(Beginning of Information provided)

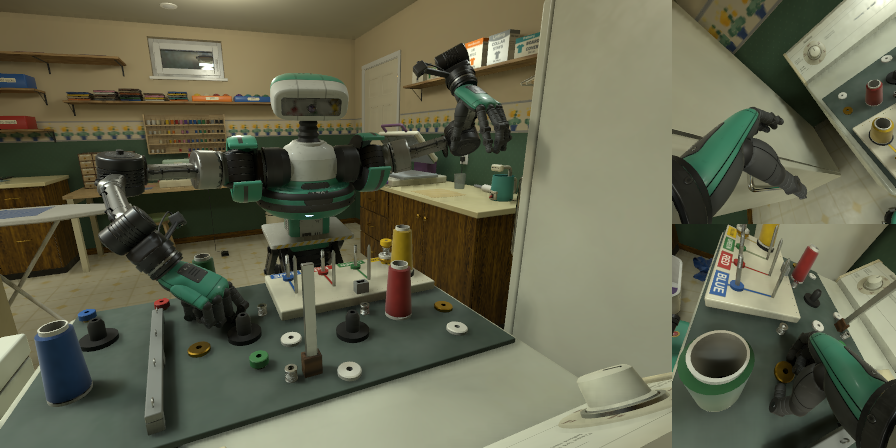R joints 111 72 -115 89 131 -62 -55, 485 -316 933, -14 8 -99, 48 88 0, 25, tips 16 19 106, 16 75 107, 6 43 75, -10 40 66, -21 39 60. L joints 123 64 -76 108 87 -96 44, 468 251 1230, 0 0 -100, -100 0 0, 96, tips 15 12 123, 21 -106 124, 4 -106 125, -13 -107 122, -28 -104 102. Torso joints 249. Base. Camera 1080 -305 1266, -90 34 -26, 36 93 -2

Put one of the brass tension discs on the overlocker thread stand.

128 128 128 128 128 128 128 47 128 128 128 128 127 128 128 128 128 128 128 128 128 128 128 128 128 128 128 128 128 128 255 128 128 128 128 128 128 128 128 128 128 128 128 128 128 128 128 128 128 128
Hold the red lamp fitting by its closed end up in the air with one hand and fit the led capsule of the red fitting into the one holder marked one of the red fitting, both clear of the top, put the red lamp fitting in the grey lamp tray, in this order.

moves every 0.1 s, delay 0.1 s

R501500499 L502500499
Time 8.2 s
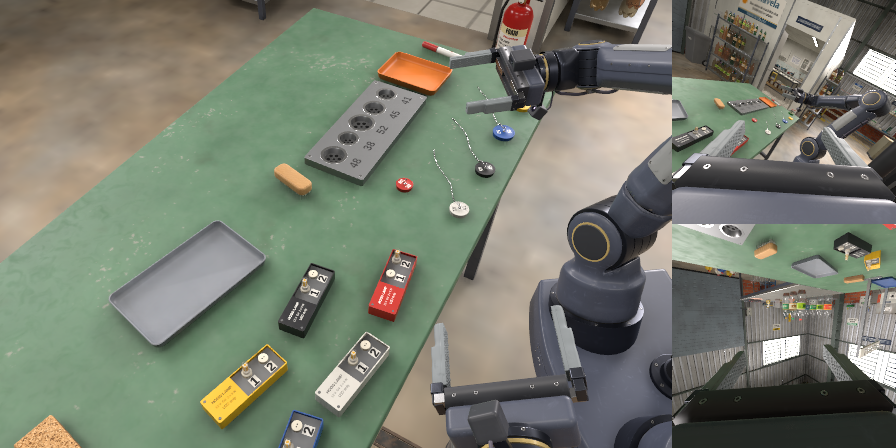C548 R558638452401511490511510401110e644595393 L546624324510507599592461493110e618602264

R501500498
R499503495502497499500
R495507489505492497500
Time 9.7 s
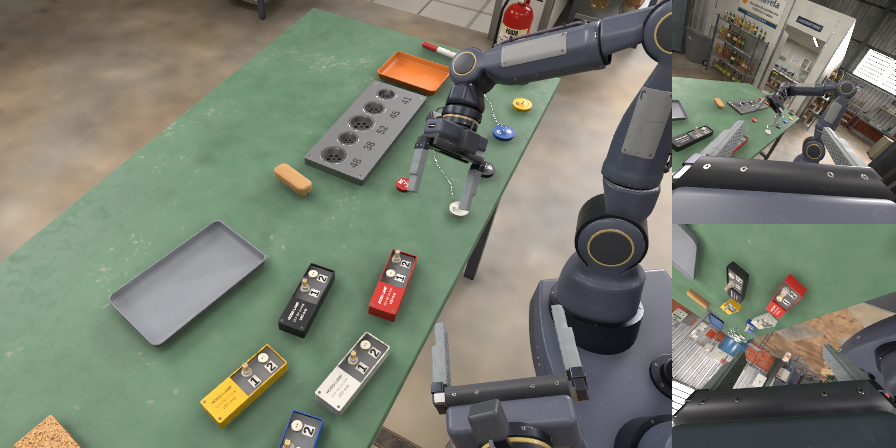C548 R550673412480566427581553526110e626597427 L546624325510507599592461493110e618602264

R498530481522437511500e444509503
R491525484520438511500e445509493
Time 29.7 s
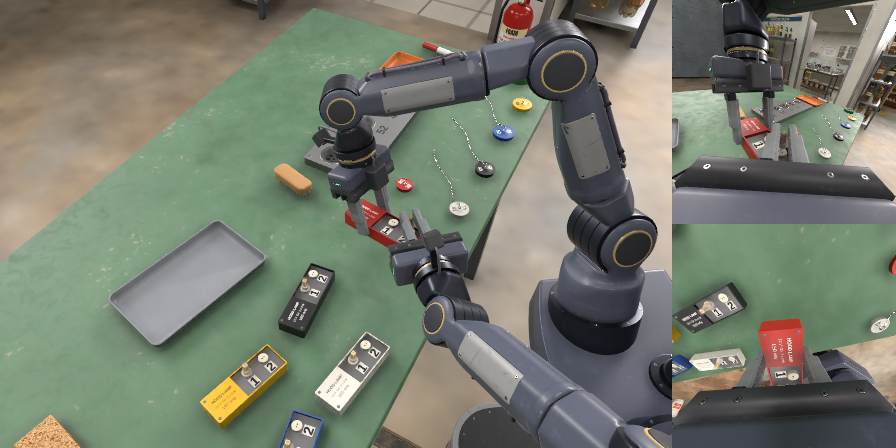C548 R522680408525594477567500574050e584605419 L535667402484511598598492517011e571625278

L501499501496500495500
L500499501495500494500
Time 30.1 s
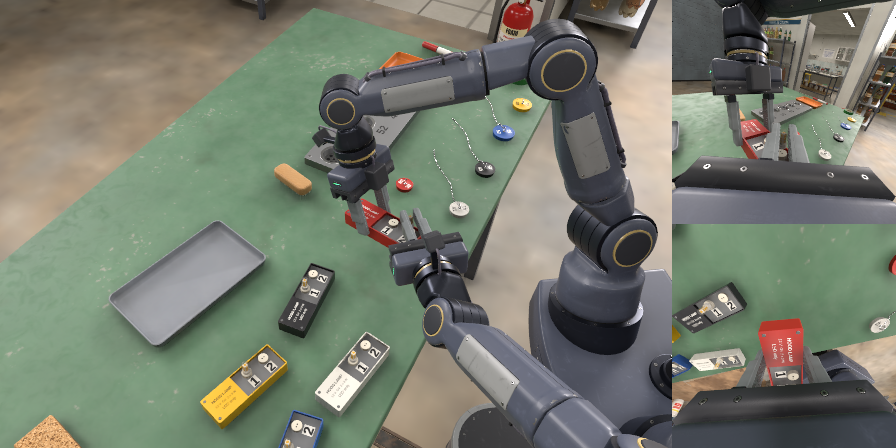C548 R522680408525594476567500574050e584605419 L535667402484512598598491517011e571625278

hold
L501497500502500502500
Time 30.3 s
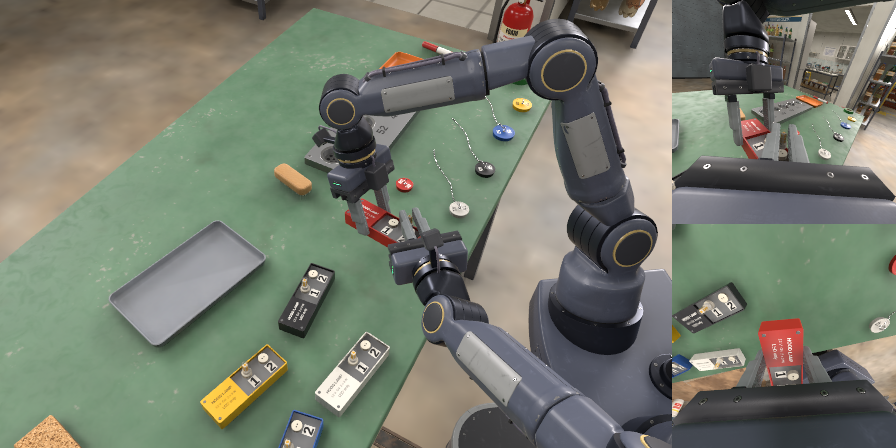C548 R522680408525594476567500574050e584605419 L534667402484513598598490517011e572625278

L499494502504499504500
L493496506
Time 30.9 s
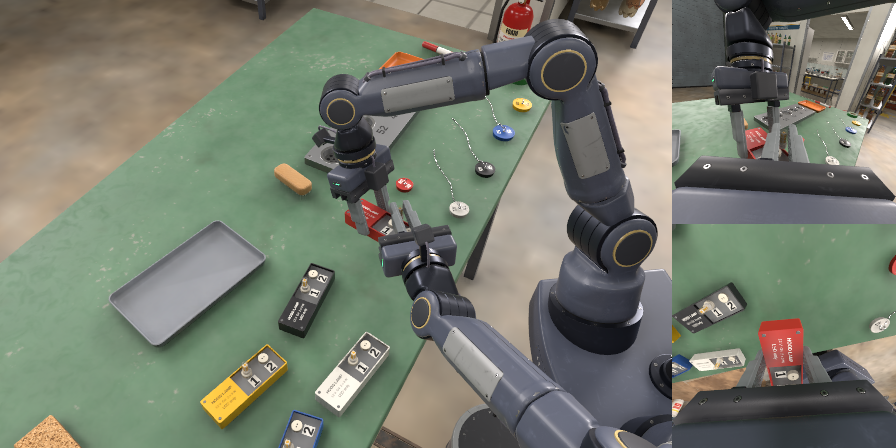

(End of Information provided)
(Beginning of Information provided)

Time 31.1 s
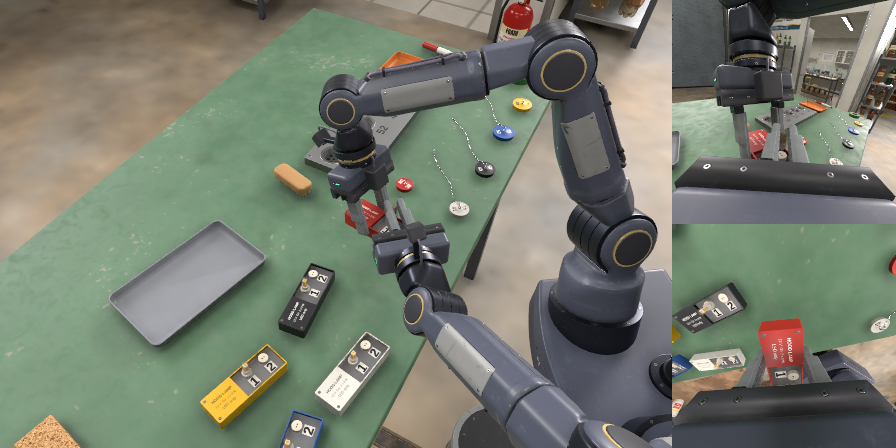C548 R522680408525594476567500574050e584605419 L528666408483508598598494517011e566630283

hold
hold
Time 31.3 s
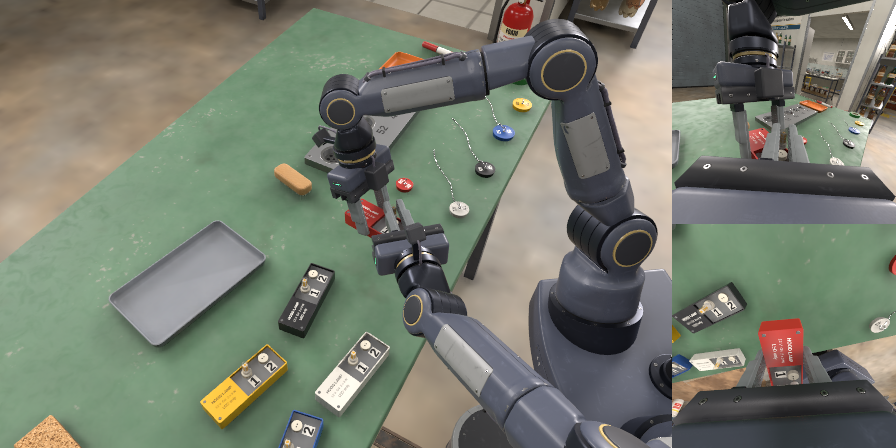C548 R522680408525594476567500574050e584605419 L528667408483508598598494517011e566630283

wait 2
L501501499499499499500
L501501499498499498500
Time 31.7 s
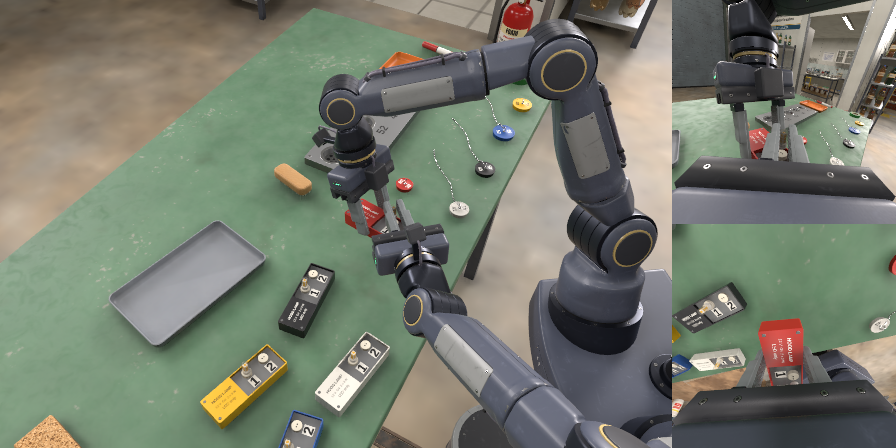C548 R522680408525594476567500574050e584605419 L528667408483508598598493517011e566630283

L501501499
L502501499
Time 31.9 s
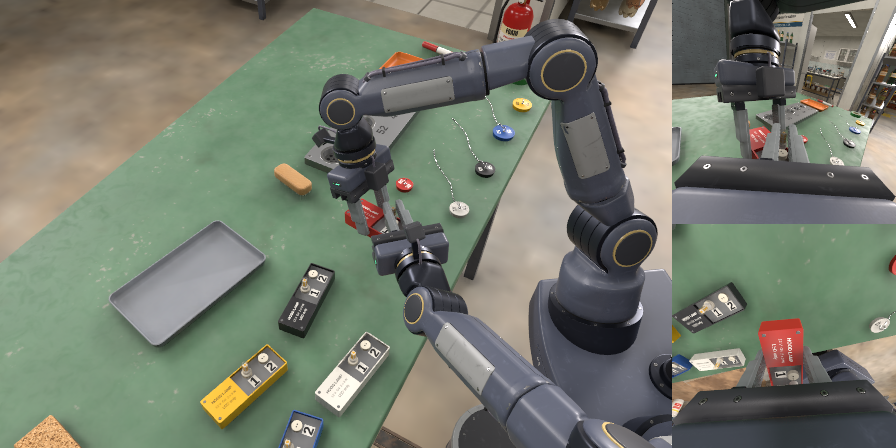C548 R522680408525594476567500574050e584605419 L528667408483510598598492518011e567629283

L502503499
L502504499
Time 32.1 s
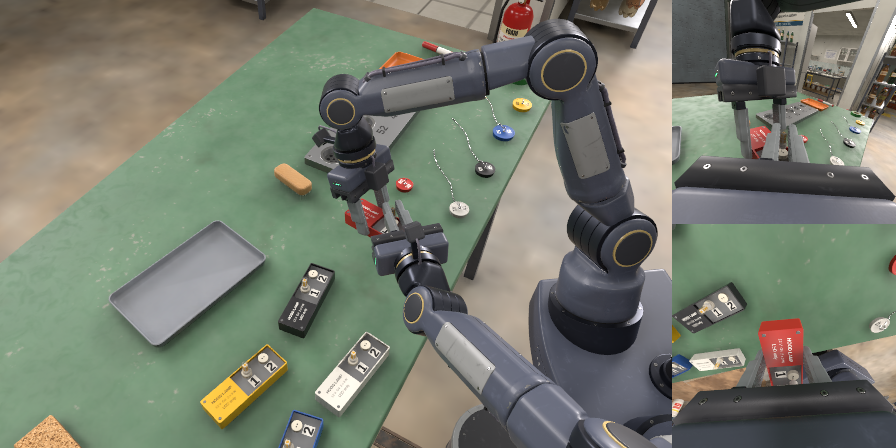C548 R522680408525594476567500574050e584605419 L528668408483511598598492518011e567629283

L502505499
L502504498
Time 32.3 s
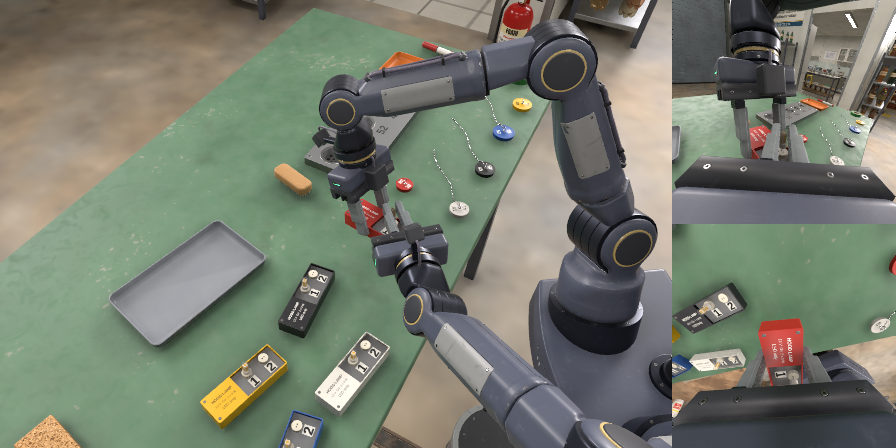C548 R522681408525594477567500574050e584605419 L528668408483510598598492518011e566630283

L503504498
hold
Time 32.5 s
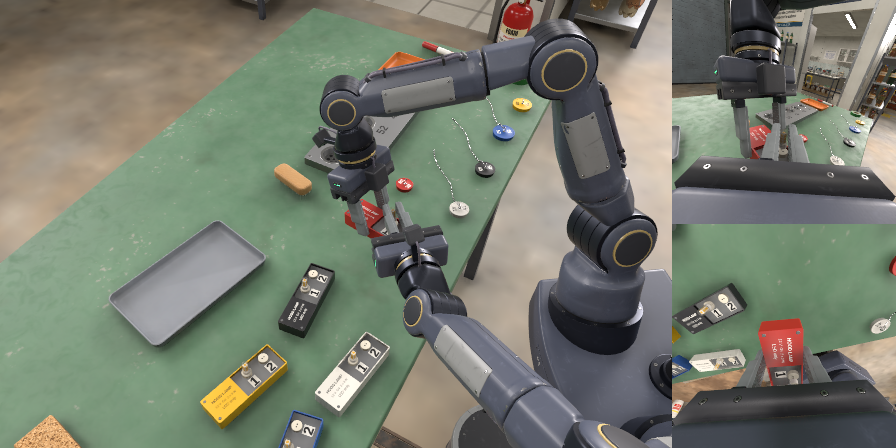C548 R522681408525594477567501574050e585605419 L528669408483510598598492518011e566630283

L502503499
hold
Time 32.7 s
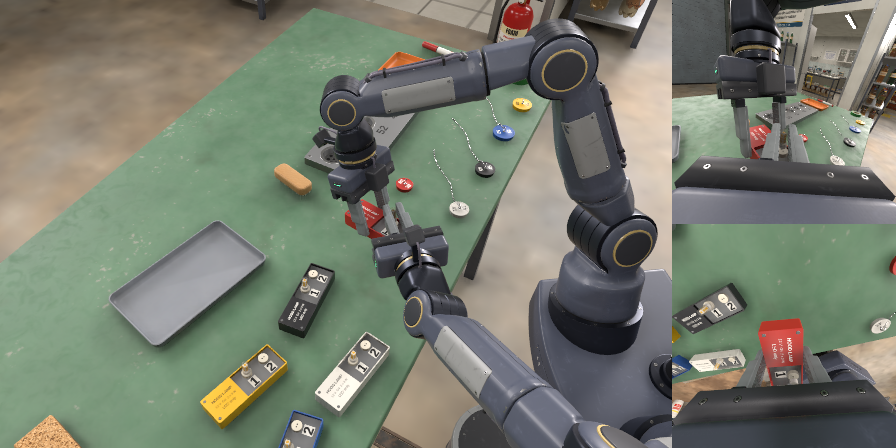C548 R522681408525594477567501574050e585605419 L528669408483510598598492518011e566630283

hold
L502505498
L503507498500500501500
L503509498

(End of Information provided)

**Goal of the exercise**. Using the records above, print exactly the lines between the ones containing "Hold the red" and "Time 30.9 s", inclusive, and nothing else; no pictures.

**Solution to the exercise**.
Hold the red lamp fitting by its closed end up in the air with one hand and fit the led capsule of the red fitting into the one holder marked one of the red fitting, both clear of the top, put the red lamp fitting in the grey lamp tray, in this order.

moves every 0.1 s, delay 0.1 s

R501500499 L502500499
Time 8.2 s
C548 R558638452401511490511510401110e644595393 L546624324510507599592461493110e618602264

R501500498
R499503495502497499500
R495507489505492497500
Time 9.7 s
C548 R550673412480566427581553526110e626597427 L546624325510507599592461493110e618602264

R498530481522437511500e444509503
R491525484520438511500e445509493
Time 29.7 s
C548 R522680408525594477567500574050e584605419 L535667402484511598598492517011e571625278

L501499501496500495500
L500499501495500494500
Time 30.1 s
C548 R522680408525594476567500574050e584605419 L535667402484512598598491517011e571625278

hold
L501497500502500502500
Time 30.3 s
C548 R522680408525594476567500574050e584605419 L534667402484513598598490517011e572625278

L499494502504499504500
L493496506
Time 30.9 s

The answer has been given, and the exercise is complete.